My research in the Boutros Lab at UCLA focuses on understanding the molecular heterogeneity of prostate cancer to improve risk stratification and treatment. I use integrative genomic approaches — including whole-genome sequencing, transcriptomics, and clinical trial correlatives — to identify biomarkers with translational relevance.
Prostate-specific membrane antigen (PSMA) PET imaging has transformed how prostate cancer is staged and managed. My work investigates the molecular biology underlying PSMA PET visibility — asking what it means at a genomic level when a tumor “lights up” on PSMA PET.
In a study published in European Urology, we characterized PSMA levels as a reflection of cancer biology in treatment-naïve prostate cancer, correlating PSMA PET signal with gene expression, genomic alterations, and treatment sensitivities using a multi-omic approach. We found that PSMA expression is associated with distinct transcriptomic programs and may serve as a biomarker for treatment responsiveness beyond simply identifying disease location.
Key publication: Weiner, A.B., Agrawal, R., et al. (2024). Molecular Hallmarks of Prostate-specific Membrane Antigen in Treatment-naïve Prostate Cancer. Eur Urol.

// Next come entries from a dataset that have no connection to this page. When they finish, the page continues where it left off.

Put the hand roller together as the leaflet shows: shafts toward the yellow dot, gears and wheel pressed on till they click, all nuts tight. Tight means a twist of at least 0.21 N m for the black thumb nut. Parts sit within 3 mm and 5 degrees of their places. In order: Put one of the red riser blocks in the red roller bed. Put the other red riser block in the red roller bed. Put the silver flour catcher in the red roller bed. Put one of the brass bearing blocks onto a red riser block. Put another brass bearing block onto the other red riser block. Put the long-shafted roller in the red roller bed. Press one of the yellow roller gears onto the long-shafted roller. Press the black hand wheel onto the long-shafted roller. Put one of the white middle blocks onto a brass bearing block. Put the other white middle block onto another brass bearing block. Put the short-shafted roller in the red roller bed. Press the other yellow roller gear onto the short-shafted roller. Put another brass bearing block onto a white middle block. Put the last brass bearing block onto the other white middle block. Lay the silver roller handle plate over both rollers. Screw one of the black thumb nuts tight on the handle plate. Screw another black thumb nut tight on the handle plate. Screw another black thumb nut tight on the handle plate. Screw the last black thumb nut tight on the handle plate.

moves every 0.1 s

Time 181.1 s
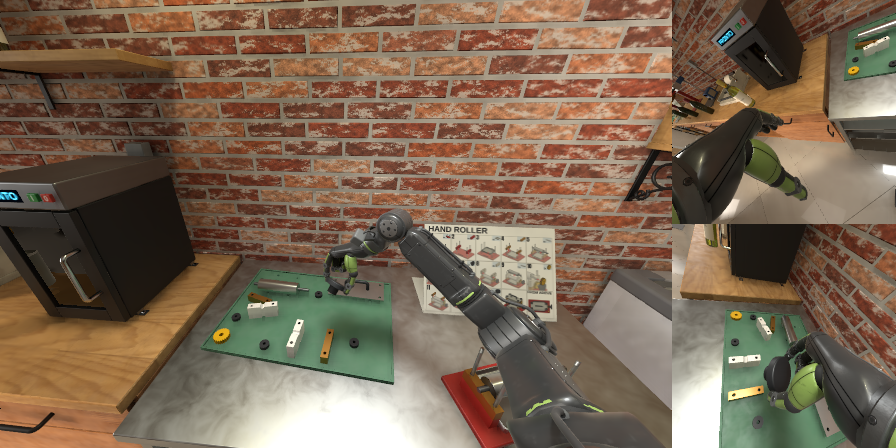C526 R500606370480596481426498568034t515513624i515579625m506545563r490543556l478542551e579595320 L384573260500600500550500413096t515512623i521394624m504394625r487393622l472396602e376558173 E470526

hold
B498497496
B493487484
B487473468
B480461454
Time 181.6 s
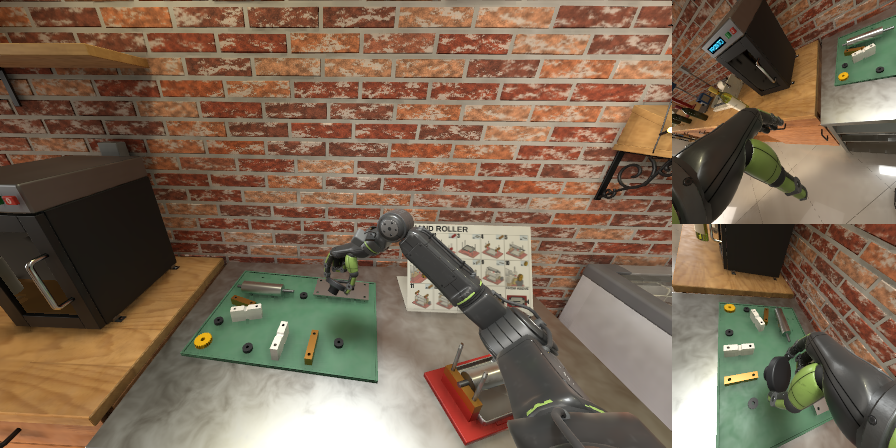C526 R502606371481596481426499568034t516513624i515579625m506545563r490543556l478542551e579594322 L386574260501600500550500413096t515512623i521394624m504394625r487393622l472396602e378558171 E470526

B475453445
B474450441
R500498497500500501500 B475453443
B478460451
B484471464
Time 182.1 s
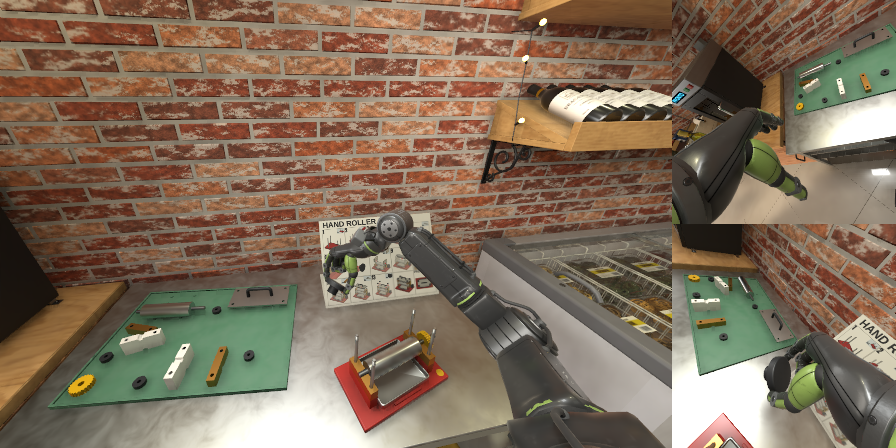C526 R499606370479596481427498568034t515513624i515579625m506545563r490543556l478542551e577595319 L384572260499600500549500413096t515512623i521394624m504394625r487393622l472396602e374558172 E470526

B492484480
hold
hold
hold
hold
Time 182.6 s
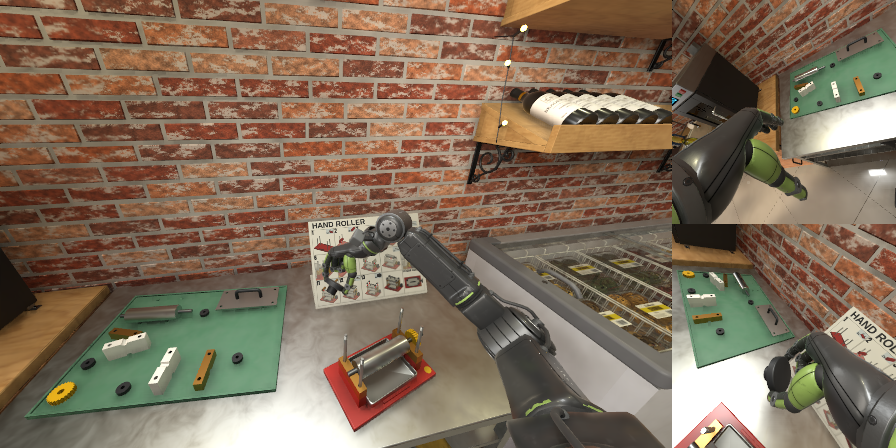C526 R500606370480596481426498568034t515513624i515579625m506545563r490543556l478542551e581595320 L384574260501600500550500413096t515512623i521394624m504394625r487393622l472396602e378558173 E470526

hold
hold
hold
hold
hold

Androgen deprivation therapy (ADT) is a cornerstone of prostate cancer treatment, yet resistance invariably develops. My work has focused on understanding the molecular mechanisms of ADT response and whether combination strategies can delay resistance.
As first author on a phase 2 randomized clinical trial published in European Urology Oncology, I led the molecular analysis of neoadjuvant enzalutamide + degarelix combined with either MEK inhibition (trametinib) or SRC inhibition (dasatinib) in patients with unfavorable-risk localized prostate cancer. We evaluated whether targeting epithelial-mesenchymal transition (EMT) pathways could mitigate ADT resistance. While the combination arms did not reduce EMT markers compared to ADT alone, the trial generated a rich molecular dataset characterizing the genomic landscape of treatment response.
Key publication: Agrawal, R., Weiner, A.B., et al. (2025). Neoadjuvant Antiandrogen Therapy With or Without MEK or SRC Inhibition for Unfavorable-risk Prostate Cancer: A Phase 2 Randomized Clinical Trial. Eur Urol Oncol.
An emerging area of cancer biology is the role of the microbiome in tumor initiation and progression. My work has explored whether colibactin — a genotoxin produced by certain strains of E. coli — contributes to prostate cancer development.
In a study published in European Urology Oncology, we showed that exposure to colibactin-producing pks+ E. coli was positively associated with prostate cancer diagnosis in a clinical cohort. In cell culture, colibactin 742 increased replication fork stalling and fusions, and when combined with dihydrotestosterone (DHT), induced more somatic mutations of all types — including kataegis (localized hypermutation). These findings suggest that microbial genotoxins may synergize with androgens to drive genomic instability in the prostate.
Key publication: Agrawal, R., Al-Hiyari, S., et al. (2025). Colibactin Exerts Androgen-Dependent and -Independent Effects on Prostate Cancer. Eur Urol Oncol.